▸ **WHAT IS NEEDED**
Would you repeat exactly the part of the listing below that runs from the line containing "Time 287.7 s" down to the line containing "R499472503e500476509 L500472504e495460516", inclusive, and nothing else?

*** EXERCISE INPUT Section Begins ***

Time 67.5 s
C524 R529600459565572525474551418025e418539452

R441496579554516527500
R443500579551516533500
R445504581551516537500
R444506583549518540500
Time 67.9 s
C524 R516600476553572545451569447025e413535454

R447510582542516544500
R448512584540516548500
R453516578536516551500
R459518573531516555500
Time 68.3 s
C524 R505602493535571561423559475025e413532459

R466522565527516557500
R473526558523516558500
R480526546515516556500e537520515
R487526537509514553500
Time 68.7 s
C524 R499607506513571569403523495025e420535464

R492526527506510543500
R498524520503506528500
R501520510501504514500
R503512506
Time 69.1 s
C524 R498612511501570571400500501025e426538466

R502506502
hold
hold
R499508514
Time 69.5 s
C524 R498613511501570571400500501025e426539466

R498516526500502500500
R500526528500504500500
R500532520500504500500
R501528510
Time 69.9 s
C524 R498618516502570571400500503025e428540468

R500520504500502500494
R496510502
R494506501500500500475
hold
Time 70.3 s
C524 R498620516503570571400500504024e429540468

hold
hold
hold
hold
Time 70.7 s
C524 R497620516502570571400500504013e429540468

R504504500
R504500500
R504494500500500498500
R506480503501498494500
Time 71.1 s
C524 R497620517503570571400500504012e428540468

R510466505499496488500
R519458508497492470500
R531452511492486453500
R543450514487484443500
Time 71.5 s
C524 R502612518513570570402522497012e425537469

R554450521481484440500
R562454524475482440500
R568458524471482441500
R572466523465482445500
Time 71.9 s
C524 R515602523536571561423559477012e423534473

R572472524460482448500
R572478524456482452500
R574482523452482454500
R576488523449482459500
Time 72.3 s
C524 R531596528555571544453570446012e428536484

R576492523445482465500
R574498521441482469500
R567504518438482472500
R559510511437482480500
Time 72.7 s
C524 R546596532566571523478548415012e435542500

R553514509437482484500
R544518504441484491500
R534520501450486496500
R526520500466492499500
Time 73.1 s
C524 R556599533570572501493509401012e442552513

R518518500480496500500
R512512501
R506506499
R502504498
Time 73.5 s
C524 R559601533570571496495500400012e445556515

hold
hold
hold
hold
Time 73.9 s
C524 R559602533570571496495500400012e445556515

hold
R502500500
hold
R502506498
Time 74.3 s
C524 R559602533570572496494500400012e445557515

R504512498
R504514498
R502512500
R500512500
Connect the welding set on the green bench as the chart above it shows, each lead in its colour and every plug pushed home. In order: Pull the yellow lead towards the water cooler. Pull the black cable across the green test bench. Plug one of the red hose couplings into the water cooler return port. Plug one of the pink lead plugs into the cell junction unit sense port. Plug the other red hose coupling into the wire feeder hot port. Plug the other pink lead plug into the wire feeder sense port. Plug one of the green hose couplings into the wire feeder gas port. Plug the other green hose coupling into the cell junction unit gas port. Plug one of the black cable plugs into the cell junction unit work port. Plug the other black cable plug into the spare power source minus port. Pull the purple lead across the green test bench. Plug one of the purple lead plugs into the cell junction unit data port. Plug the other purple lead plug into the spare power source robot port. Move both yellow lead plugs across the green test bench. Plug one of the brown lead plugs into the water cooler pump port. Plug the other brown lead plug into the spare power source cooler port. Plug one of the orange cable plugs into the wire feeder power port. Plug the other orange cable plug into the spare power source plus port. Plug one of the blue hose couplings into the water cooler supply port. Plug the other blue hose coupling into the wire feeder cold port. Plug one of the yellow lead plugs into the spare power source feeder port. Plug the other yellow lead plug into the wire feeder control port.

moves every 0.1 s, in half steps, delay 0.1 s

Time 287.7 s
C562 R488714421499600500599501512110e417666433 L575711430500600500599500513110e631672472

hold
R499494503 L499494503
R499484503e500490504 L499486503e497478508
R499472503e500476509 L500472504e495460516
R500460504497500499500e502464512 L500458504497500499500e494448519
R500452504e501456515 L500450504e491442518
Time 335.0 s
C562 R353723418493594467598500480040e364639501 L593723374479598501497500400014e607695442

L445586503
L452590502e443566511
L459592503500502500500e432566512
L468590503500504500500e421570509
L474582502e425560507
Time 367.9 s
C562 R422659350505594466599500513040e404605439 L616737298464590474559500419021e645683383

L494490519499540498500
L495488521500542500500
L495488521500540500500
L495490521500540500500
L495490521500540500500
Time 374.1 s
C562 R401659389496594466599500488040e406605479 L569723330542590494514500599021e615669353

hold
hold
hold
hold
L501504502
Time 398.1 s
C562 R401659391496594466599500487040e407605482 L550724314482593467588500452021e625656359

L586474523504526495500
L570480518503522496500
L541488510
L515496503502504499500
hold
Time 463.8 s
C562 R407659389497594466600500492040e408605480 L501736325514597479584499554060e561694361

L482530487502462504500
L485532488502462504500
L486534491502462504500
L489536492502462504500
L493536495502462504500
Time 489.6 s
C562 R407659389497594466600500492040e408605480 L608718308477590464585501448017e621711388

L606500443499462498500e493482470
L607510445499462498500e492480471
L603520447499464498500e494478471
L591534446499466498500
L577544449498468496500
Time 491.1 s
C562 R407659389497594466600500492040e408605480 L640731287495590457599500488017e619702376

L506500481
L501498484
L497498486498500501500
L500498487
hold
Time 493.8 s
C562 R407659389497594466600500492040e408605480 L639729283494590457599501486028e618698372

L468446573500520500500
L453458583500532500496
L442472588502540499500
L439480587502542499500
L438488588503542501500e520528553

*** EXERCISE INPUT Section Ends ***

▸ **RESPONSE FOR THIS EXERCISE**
Time 287.7 s
C562 R488714421499600500599501512110e417666433 L575711430500600500599500513110e631672472

hold
R499494503 L499494503
R499484503e500490504 L499486503e497478508
R499472503e500476509 L500472504e495460516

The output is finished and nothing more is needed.